Surely there must be a simple means of circumventing all this overhead? I mean, I'm allocating on the stack so as to avoid heap management: yet still have all this to contend with. Whatever happened to <sub sp, Size> type stack allocation? There's still a real need for that ...

- Kris


"Walter" <newshound@digitalmars.com> wrote in message news:c9c7p0$260b$1@digitaldaemon.com...
>
> "Kris" <someidiot@earthlink.dot.dot.dot.net> wrote in message news:c9c1l3$1tfp$1@digitaldaemon.com...
> > How does one allocate an array on the stack without incurring the wrath
of
> a
> > "clear everything to zero" loop? I've tried the obvious, such as
> >
> > char[Size] array;
> >
> > and
> >
> > char[] array = (cast(char *) alloca(Size))[0..Size];
> >
> > both of which insist on clearing the content to zero. I appreciate deterministic state as much as the next person, but there are times when
> it
> > gets in the way of execution speed ...
>
> char[] array;
> array = (cast(char *) alloca(Size))[0..Size];
>
>


May 30, 2004
"Kris" <someidiot@earthlink.dot.dot.dot.net> wrote in message news:c9d2n6$7hp$1@digitaldaemon.com...
> alloca() still does a < rep movs dword ptr [edi],dword ptr [esi] >, albeit
a
> shorter loop than < char[Size] array > emits.

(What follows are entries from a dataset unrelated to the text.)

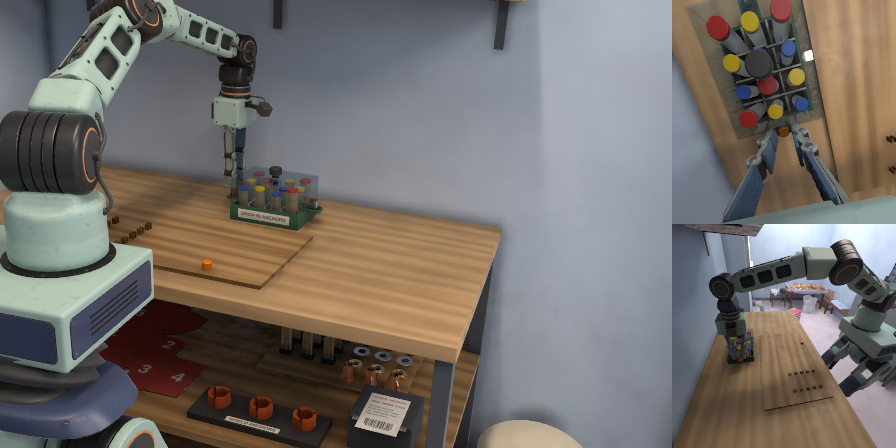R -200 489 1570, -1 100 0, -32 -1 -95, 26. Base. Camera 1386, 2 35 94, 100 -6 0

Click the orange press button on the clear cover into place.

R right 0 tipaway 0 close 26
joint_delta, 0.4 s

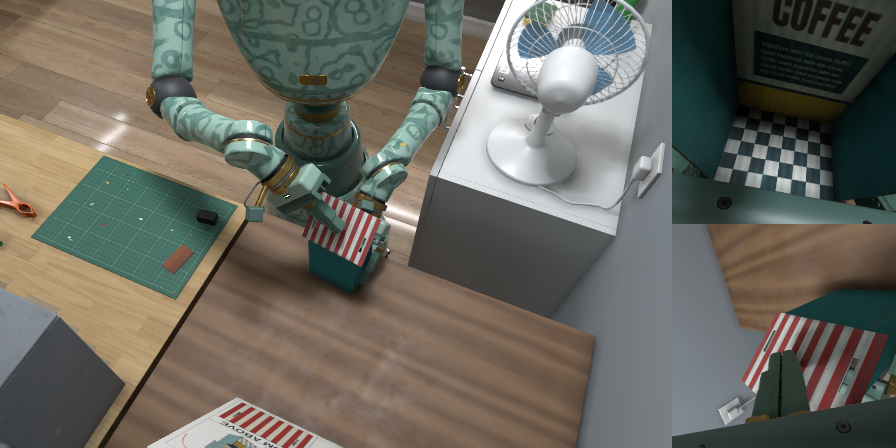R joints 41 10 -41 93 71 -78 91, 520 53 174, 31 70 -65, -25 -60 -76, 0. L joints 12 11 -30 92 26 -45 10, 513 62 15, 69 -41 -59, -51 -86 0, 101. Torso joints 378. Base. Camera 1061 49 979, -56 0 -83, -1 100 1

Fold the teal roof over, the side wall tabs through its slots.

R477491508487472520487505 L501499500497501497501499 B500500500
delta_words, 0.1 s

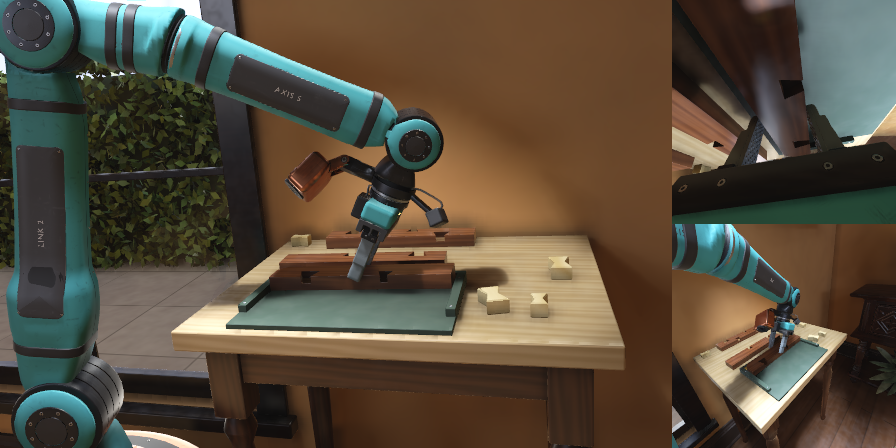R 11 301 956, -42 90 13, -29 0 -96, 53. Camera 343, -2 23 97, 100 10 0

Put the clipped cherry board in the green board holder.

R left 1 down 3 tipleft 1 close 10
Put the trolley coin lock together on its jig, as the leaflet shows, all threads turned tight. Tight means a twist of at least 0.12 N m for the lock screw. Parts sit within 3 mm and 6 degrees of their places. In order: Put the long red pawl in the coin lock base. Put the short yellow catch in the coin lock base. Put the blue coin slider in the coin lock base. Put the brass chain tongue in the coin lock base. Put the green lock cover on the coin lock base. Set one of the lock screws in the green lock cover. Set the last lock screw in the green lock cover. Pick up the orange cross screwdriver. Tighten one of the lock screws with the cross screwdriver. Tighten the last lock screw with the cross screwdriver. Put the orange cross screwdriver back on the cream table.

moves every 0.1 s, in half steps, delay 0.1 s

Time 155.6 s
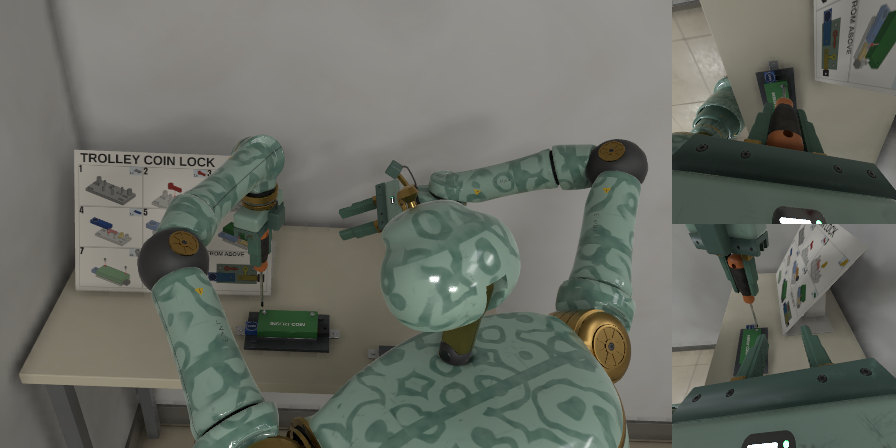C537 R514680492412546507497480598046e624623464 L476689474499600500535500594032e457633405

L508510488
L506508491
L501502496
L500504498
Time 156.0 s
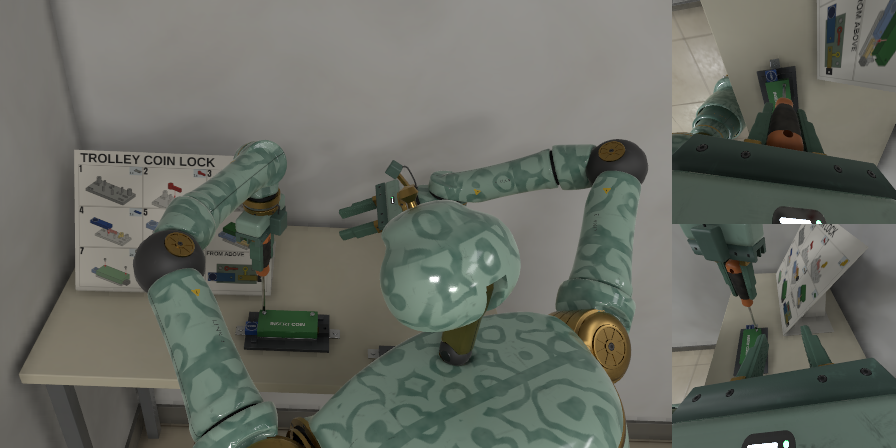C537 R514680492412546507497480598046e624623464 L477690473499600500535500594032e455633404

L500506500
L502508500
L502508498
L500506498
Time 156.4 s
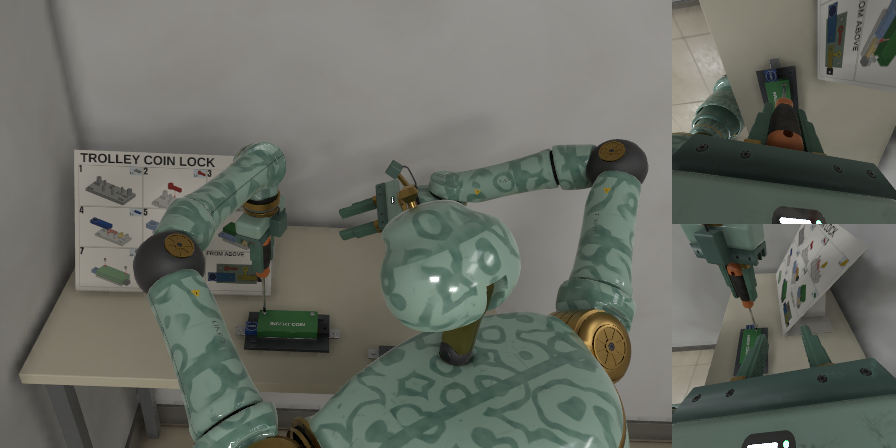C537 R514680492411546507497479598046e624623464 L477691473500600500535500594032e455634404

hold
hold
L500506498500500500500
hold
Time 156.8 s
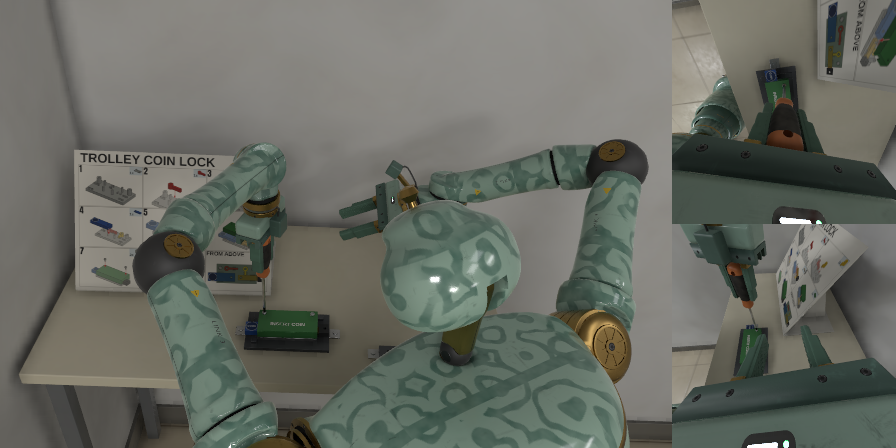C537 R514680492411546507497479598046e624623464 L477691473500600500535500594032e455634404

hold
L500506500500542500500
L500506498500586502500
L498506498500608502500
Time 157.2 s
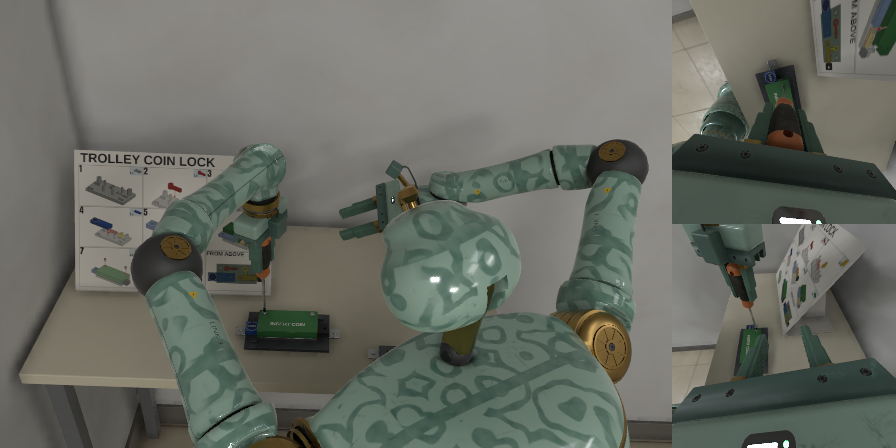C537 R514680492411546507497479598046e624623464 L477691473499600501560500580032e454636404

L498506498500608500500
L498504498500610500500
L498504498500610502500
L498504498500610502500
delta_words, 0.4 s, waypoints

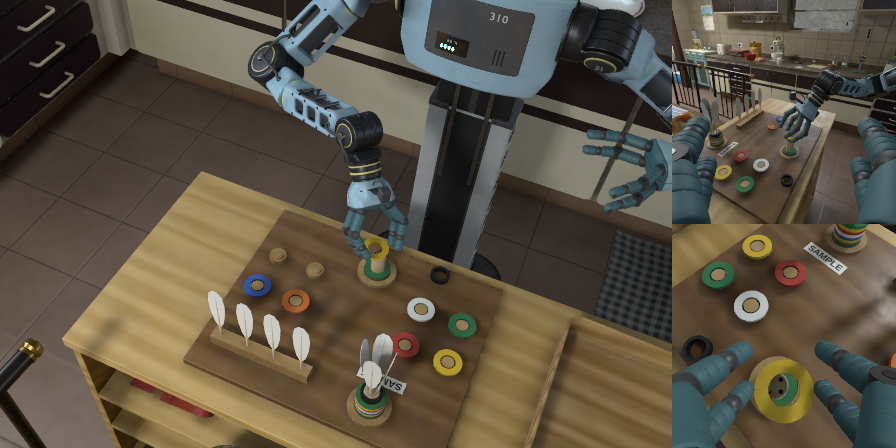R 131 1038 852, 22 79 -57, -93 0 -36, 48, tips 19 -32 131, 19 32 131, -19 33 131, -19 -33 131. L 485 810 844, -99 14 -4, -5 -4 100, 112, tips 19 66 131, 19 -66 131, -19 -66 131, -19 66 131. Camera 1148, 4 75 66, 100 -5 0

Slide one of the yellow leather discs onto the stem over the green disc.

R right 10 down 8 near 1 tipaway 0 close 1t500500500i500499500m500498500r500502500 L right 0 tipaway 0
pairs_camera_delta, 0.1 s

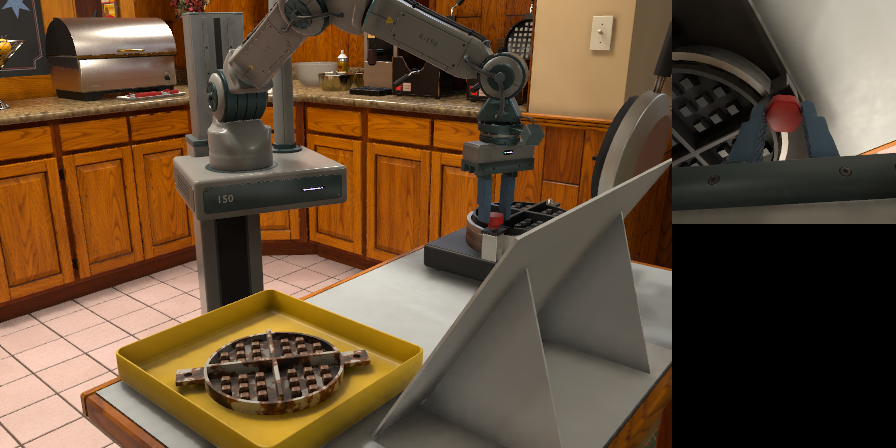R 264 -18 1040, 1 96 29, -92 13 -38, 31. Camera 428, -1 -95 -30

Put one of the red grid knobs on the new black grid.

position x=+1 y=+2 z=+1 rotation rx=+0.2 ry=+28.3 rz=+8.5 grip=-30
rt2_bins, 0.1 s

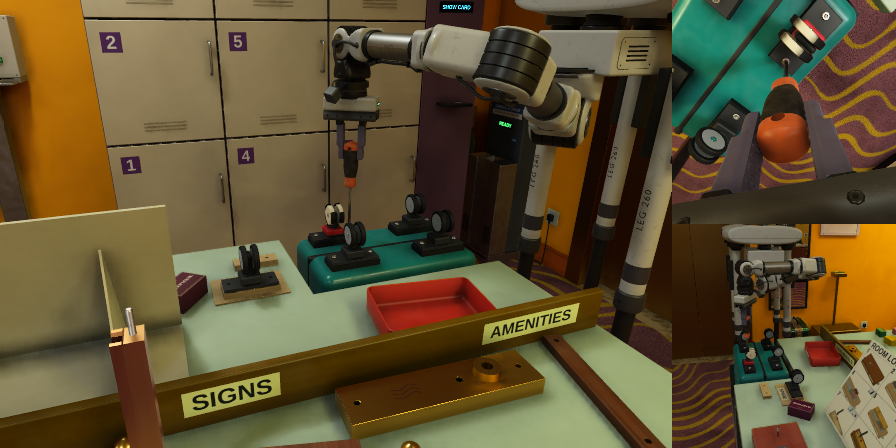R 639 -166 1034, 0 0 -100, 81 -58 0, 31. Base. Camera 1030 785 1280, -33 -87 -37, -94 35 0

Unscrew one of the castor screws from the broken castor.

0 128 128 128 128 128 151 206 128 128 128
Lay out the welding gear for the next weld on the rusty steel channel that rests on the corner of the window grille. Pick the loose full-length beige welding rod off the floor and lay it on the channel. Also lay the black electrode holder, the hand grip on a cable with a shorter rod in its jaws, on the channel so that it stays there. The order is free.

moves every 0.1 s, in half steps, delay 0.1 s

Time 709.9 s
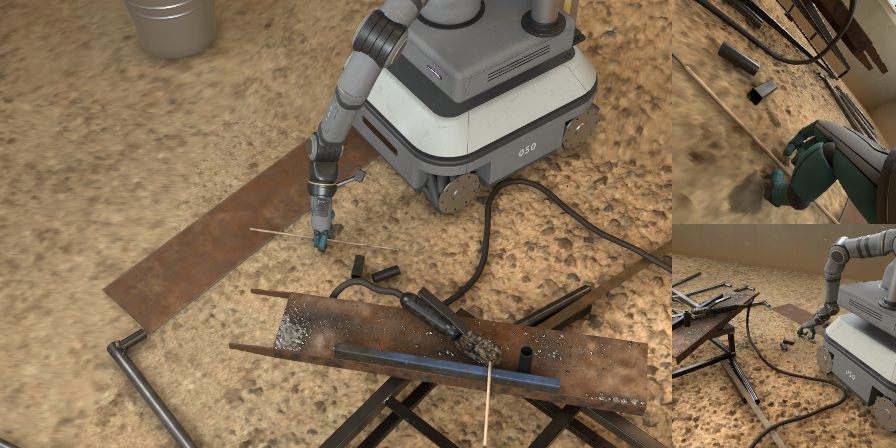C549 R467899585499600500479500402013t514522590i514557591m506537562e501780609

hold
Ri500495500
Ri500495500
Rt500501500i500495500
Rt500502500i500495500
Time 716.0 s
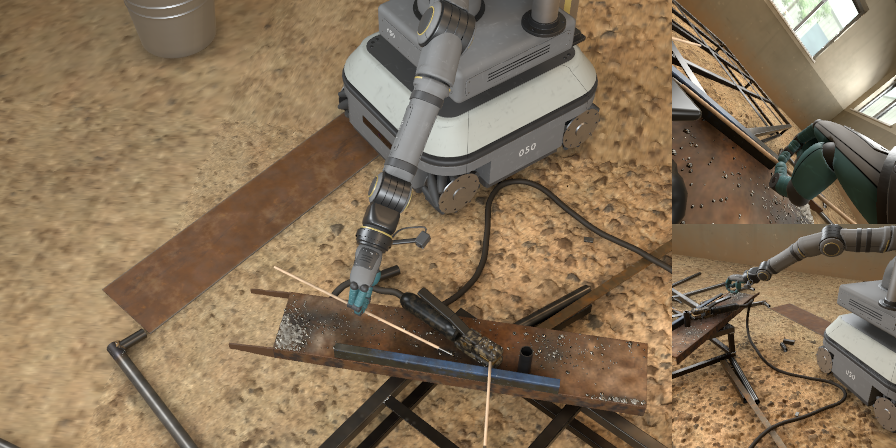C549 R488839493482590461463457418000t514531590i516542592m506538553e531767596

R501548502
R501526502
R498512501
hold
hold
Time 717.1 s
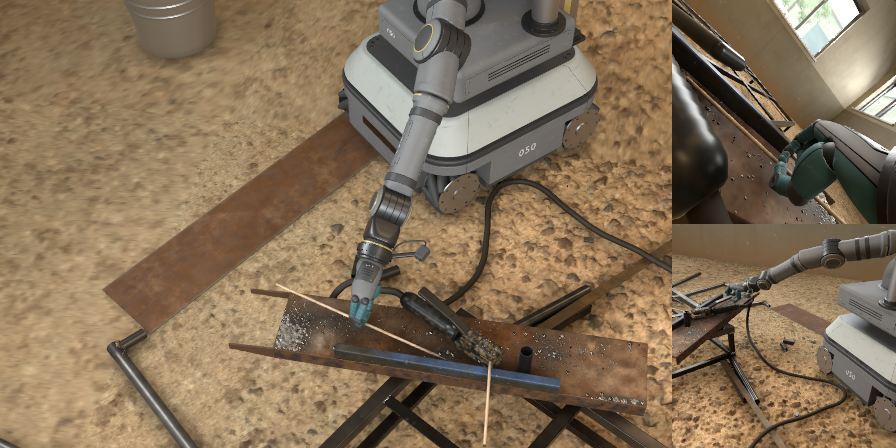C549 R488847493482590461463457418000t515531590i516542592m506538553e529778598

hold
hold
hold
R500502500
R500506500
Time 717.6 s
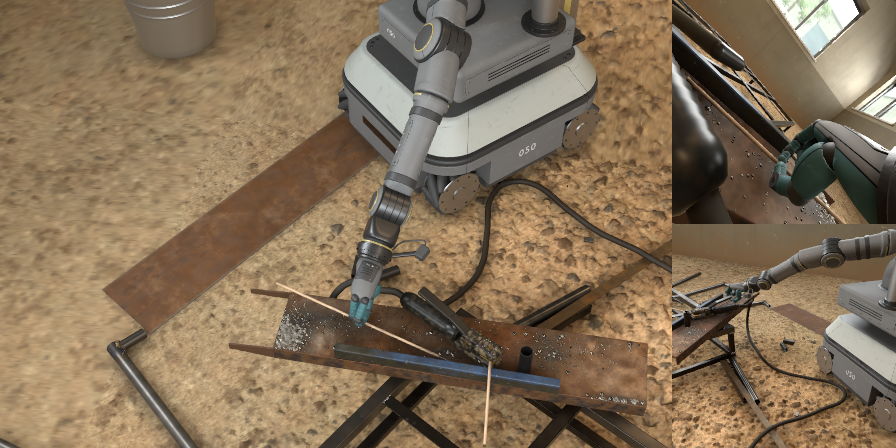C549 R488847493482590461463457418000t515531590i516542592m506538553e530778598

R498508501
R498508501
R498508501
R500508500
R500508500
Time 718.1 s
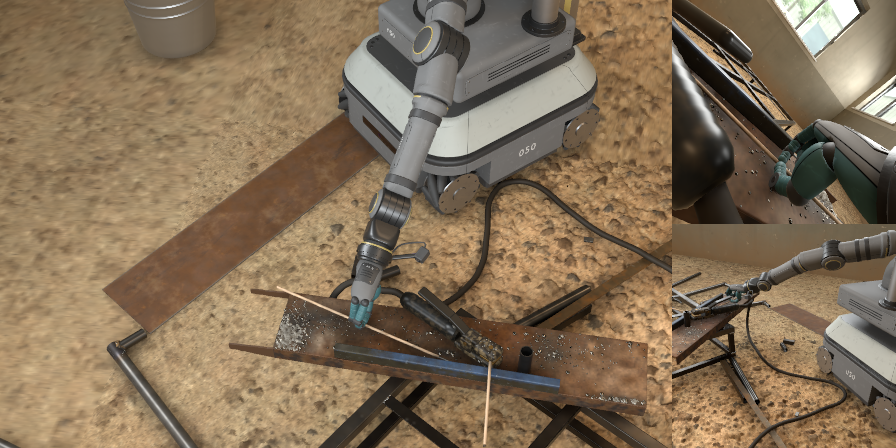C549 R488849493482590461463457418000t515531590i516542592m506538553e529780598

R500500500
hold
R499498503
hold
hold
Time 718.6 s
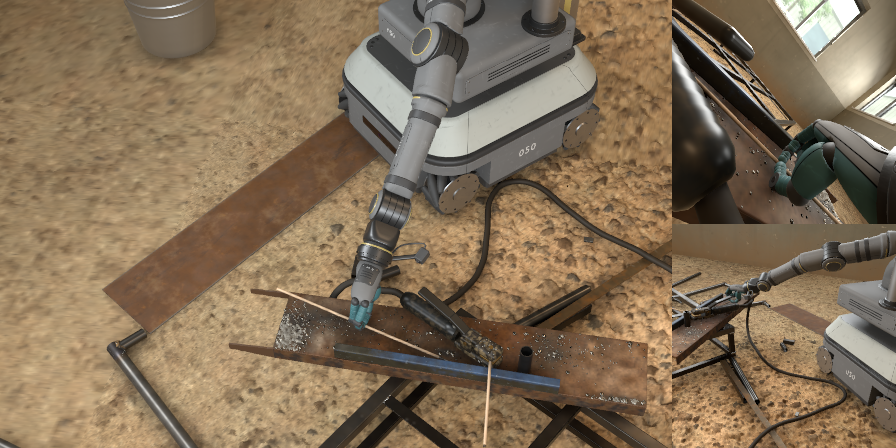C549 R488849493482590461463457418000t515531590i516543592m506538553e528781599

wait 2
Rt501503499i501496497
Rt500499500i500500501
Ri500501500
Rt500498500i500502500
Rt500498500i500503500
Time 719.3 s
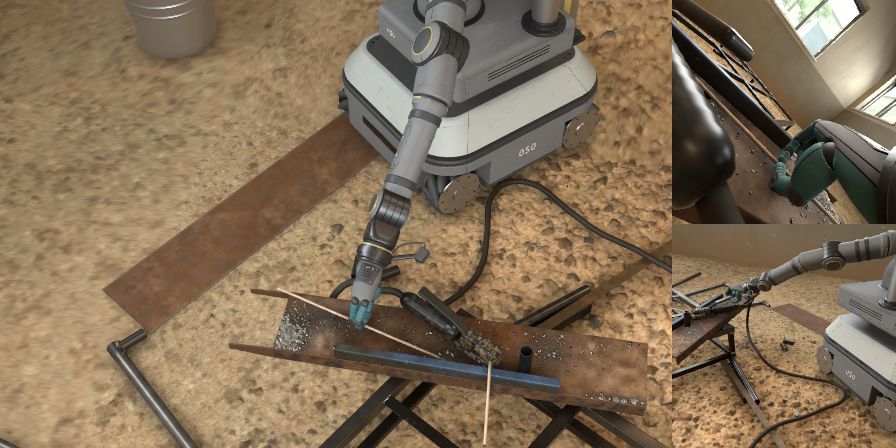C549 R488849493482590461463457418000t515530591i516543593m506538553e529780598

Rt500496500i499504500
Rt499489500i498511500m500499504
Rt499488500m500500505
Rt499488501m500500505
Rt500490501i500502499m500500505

That loop doesn't initialize the array, it only adjusts the stack frame to make room. The array itself is uninitialized.

>Surely there must be a simple means of circumventing all this overhead? I mean, I'm allocating on the stack so as to avoid heap management: yet still have all this to contend with. Whatever happened to <sub sp, Size> type stack allocation? There's still a real need for that ...

Uninitialized variables are a huge source of hidden bugs in C/C++. Getting rid of that is a design goal of D.


May 30, 2004
I have absolutely no argument with your point regarding uninitialized variables, but there are occasions where a "practical programmer needs a practical language".

That adjustment of the stack frame is a 44 byte *copy* loop. With today's 12+ multiplier CPUs, that's a noticeable amount of time spent waiting for memory access ...

What I'm doing here is making a scratchpad available for lower-level functions to format content into. This has to be done on a thread-by-thread basis, so the stack is a safe location to house said scratchpad. The alternative is for me to provide a 'freelist' of preallocated buffers ... in the latter case, the freelist would likely end up (over time) with as many instances as there are threads running. If the number of threads is quite large, and the buffer is of a reasonable size,  you can end up eating gobs of memory instead of simply placing the buffer on the stack in the first place. To get around this, you end up creating a "reaper" for the freelist.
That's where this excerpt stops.